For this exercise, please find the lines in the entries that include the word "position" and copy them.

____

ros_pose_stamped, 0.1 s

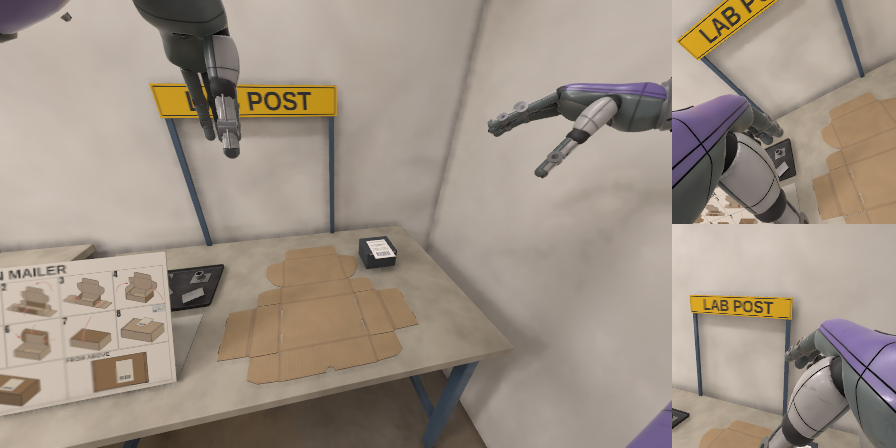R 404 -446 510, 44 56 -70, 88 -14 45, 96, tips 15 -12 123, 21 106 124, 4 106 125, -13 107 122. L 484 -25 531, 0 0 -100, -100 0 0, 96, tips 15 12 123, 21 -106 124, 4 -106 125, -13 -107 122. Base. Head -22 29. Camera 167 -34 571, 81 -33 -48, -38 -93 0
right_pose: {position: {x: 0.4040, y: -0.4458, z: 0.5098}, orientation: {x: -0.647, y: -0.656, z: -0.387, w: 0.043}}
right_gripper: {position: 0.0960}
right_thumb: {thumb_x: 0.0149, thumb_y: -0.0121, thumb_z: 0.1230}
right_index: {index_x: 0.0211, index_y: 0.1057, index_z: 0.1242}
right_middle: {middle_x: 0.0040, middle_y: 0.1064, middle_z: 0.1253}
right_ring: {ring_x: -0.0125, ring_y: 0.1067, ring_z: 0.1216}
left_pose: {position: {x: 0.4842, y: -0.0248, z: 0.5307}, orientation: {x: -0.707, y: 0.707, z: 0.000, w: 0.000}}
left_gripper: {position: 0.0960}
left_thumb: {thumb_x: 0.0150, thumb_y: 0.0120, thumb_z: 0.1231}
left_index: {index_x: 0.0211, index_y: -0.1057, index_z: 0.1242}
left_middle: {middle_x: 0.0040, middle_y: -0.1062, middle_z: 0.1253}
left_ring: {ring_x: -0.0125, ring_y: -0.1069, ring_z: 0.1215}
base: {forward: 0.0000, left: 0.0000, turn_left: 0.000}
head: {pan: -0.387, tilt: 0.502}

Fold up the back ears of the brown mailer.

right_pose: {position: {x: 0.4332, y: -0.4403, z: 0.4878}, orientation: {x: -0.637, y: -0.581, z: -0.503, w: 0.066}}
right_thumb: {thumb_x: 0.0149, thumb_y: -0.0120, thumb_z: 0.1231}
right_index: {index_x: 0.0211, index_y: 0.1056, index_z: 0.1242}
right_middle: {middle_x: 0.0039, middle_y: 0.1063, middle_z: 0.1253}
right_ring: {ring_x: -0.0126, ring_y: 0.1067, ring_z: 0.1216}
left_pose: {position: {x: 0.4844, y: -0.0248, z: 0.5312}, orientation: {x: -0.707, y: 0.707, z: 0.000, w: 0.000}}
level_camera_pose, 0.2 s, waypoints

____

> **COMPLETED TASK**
right_pose: {position: {x: 0.4040, y: -0.4458, z: 0.5098}, orientation: {x: -0.647, y: -0.656, z: -0.387, w: 0.043}}
right_gripper: {position: 0.0960}
left_pose: {position: {x: 0.4842, y: -0.0248, z: 0.5307}, orientation: {x: -0.707, y: 0.707, z: 0.000, w: 0.000}}
left_gripper: {position: 0.0960}
right_pose: {position: {x: 0.4332, y: -0.4403, z: 0.4878}, orientation: {x: -0.637, y: -0.581, z: -0.503, w: 0.066}}
left_pose: {position: {x: 0.4844, y: -0.0248, z: 0.5312}, orientation: {x: -0.707, y: 0.707, z: 0.000, w: 0.000}}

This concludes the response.